E$ Daily chart - Staying below the DMA200 (Blue) again......

E$ Weekly chart - If H&S materializes, E$ is projected to fall towards 1.24/1.25

Tuesday, 14 May 2013

Mean reversion day?

Despite the strong downside momentum from last week's weak close, E$ managed to hold 1.29348 (last week's low) with a low of 1.29358 on Monday before rebounding to today's high of 1.3026. Given the last 24 hours' price action, it has increased the probability of a near term bottom with E$ gearing up to retest the DMA21 (1.3065) that it broke down from last Thursday. I am sure with the ongoing ECOFIN meeting and the German ZEW Economic Sentiment (5pm Sin/HK), there are more than enough stimulant to inject volatility into the market.
Interestingly, a subtle difference between the Asia and Europe order book has indicated the importance around the DMA21.

Asia order book:
Stop loss: 1.2845 and 1.3055
Limit: 1.2860/50, 1.2935 and 1.3040/50

Europe order book:
Stop loss: 1.2845 and 1.3035-50
Limit: 1.2860/50, 1.2935 and 1.3050-70

Primary trend: Bullish
Intermediate trend: Bullish
Minor trend: Mildly bullish (Down / Up market)

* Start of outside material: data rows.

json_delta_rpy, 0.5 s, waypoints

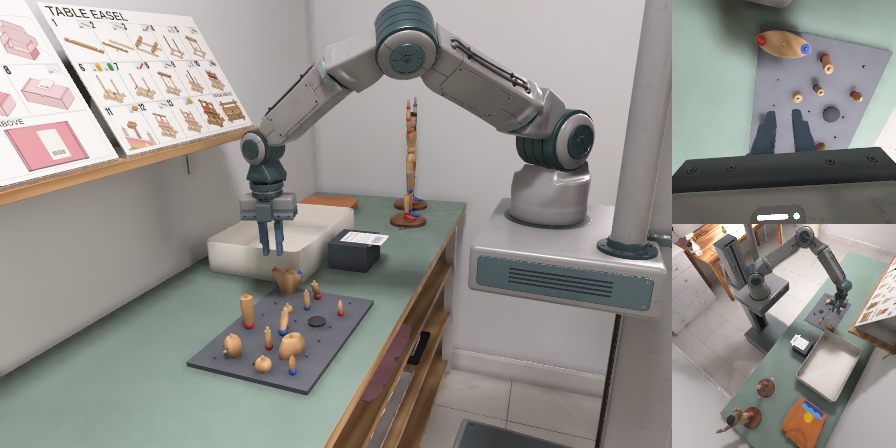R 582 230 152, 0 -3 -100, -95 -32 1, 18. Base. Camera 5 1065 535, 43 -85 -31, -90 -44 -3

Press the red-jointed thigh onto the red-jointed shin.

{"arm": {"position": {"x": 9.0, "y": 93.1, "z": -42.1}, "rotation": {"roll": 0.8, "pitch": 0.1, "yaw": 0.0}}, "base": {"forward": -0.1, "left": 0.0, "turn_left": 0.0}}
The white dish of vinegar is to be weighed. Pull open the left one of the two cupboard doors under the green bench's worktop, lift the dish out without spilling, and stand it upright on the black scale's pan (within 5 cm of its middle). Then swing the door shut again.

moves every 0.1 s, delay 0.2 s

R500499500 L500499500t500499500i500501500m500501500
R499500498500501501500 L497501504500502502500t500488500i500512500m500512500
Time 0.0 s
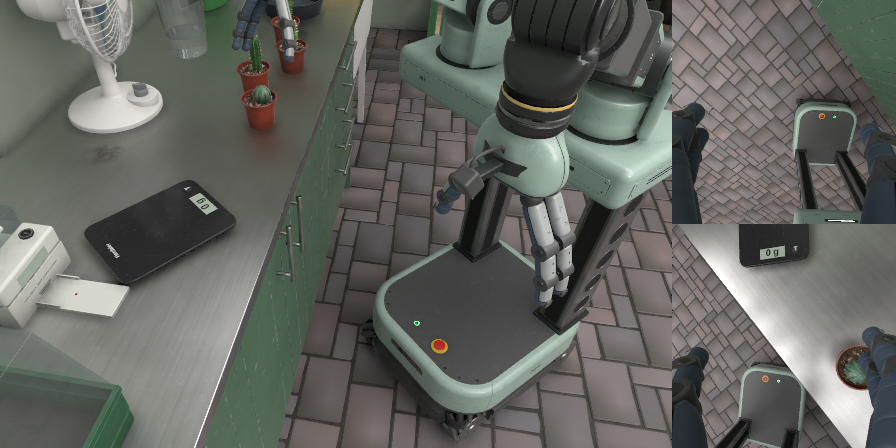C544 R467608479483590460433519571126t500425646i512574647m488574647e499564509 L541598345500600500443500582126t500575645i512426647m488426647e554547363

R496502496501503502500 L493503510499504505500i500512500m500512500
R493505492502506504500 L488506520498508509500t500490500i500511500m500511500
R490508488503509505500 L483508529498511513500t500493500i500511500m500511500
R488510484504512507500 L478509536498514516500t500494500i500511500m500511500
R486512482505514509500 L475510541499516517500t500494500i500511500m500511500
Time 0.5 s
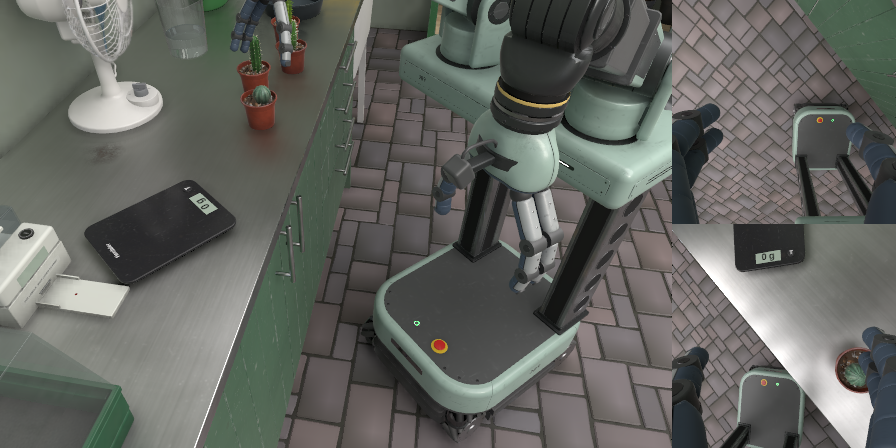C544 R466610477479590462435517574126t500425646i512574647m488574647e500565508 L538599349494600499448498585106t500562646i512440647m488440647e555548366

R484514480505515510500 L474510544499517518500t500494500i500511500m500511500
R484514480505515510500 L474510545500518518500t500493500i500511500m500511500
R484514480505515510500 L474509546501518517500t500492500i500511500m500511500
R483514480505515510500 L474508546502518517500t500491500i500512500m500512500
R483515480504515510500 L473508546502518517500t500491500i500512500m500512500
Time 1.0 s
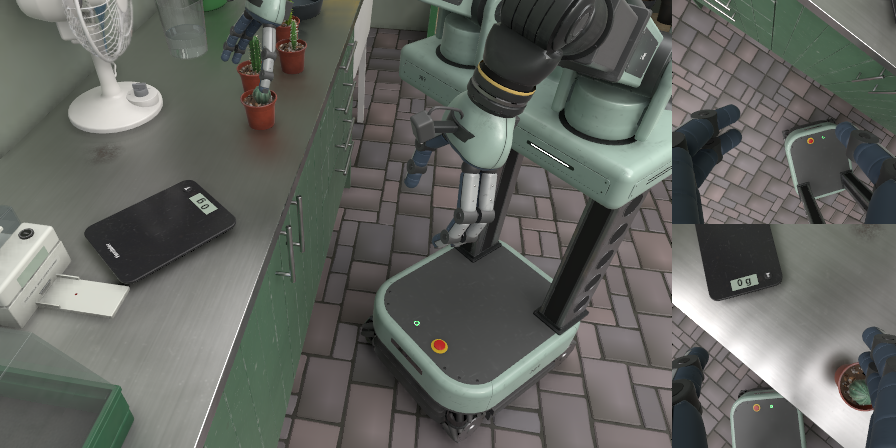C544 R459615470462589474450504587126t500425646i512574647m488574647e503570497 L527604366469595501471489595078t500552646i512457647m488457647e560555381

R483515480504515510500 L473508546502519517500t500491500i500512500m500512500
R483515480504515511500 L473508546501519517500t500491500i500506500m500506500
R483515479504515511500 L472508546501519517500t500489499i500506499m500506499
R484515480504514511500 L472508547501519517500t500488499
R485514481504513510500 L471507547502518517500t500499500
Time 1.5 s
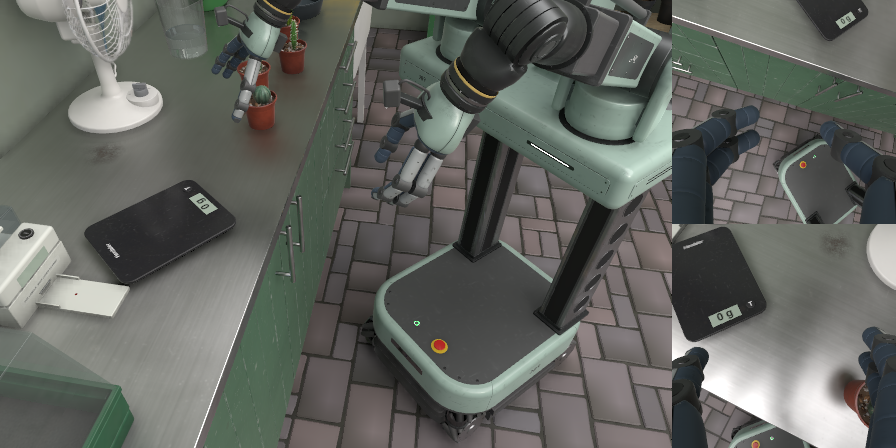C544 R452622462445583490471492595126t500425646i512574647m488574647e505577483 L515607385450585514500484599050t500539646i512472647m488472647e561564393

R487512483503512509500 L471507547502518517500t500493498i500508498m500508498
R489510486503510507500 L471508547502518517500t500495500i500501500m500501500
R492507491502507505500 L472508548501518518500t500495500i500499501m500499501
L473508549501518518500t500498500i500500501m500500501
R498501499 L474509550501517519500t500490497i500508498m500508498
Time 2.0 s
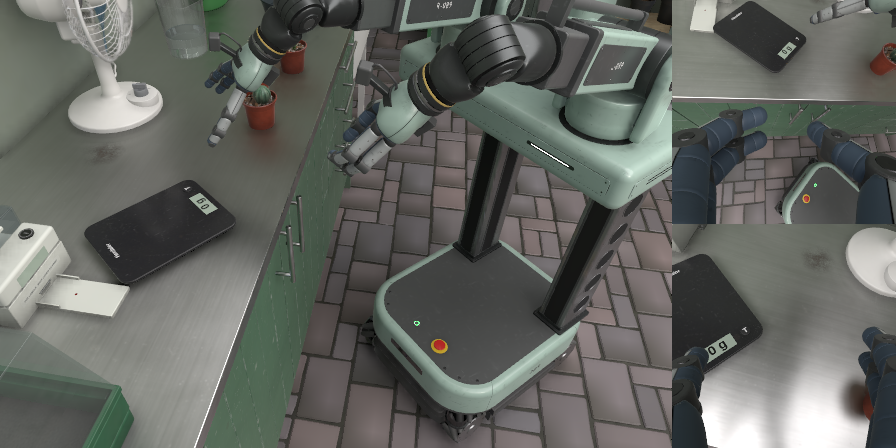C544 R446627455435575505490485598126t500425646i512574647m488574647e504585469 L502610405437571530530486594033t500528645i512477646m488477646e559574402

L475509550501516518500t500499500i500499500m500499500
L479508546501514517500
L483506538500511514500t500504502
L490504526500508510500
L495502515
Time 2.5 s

Technically, shorter intraday indicator is near to o/b zone but the longer intraday one is still at the o/s level, which fits my other technical signals that the probability of a down/up market from here. Shorter intraday oscillator indicator is suggesting range consolidation with current price level being at the upper band. However, longer intraday momentum is a mixed bag. Putting everything together, I see 2 probable scenarios:
Scenario1: 1.3020/30 to cap with E$ falling back to 1.2950/60 before a rally for 1.3050/70
Scenario2: E$ holds 1.2980/90 and rally for 1.3050/70 before falling back to 1.2940/50.
I have to admit that at this point in time, I am leaning more towards Scenario1.
Stay nimble and don't be a slave to a single position!!

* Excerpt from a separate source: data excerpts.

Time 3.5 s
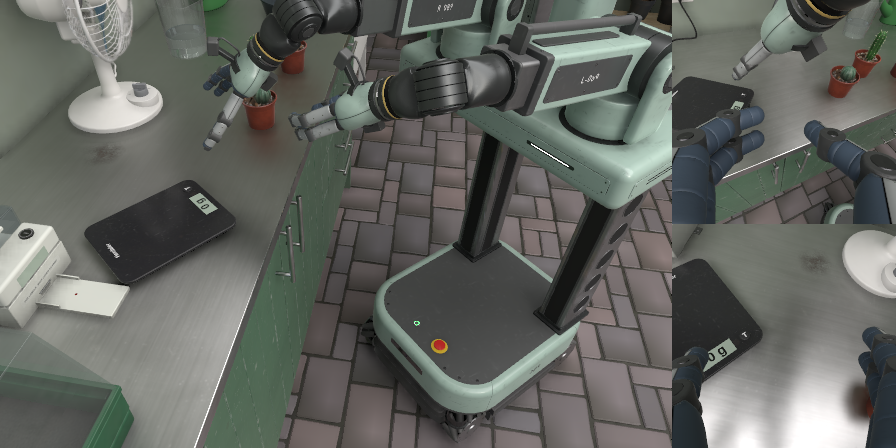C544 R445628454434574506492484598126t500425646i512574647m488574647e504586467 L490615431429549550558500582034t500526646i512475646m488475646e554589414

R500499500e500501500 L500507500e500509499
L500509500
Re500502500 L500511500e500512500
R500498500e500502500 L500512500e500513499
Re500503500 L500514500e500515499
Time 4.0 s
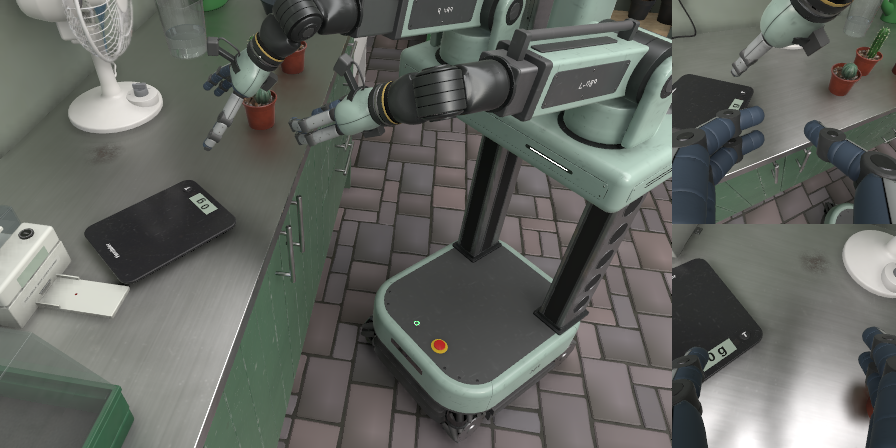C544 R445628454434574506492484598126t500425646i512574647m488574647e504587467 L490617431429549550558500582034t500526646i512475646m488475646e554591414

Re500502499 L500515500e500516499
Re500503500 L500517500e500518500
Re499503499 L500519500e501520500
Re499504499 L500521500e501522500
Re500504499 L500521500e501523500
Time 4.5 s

E$ Daily chart - Mean reversion to DMA21

Monday, 13 May 2013

E$ caught between tectonic plates again...

More signals are converging to affirm a USD resurgence, which concomitantly would also mean an end to the commodity cycle (AUD, XAU, etc....). In a situation as such, euro benefits from the stronger EURXXX but on a relative basis will still be weaker than the greenback. Being caught in between 2 tectonic plates, it will become trickier. My concern is the divergence between the currency market from the equity market. In 1987, the US treasury bonds and the equity market diverged for around 7/8 months before the equity market plummeted. Are we in the making of the same? If so, then there should a big correction in the equity market this year, probably in the Q3.
Back to the E$.... with the weak close last week at 1.2990, we are now trading below the DMA21, 50 and 200, which are bearish signals. Strong resistance stands at 1.2995/3010 and pivot at 1.3060/70. First support level is the 61.8% target (see chart) which the market had already bounced away on first test with the next stronger one at 1.2910/890.

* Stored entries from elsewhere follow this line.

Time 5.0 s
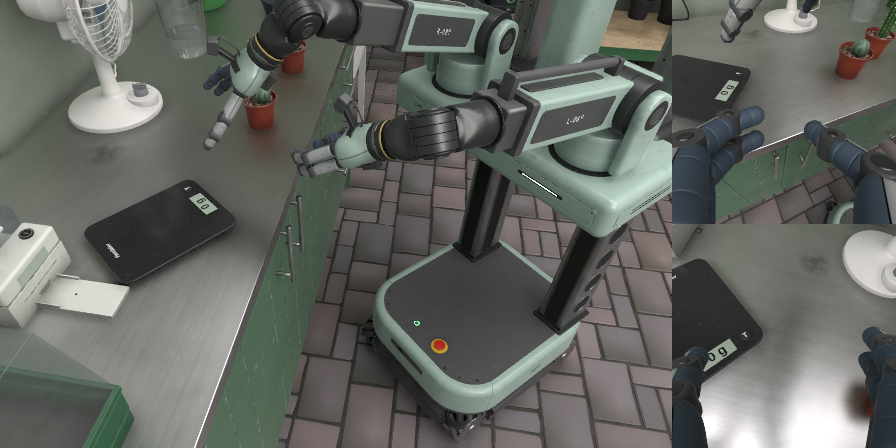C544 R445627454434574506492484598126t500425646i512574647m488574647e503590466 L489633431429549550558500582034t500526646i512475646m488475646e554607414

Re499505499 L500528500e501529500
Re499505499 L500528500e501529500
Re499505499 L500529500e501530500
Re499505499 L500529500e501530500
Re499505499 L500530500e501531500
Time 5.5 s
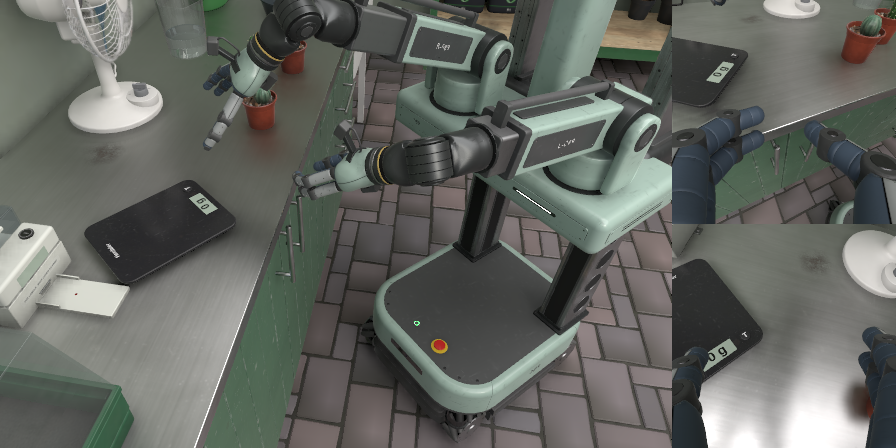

CFTC COT report - Speculative accounts (as per May 7):
Net euro short -33,533 vs 30,149
Net short jpy   -78,560 vs -71,127

Europe order book:
Stop loss: 1.2845 and 1.3055
Limit: 1.2860/50, 1.2935 and 1.3040/50

Primary trend: Bullish
Intermediate trend: Bullish (unless 1.27447 breached)
Minor trend: Bearish (refrain from getting too bearish nearer 1.2900)

Technically, longer intraday indicators are in o/s zone. Shorter intraday momentum indicator is showing range consolidation but longer intraday momentum continues to point lower. I expect a trading range between 1.2890/3010 to 1.2990/3010. Overall technical signals favours selling E$ on rally.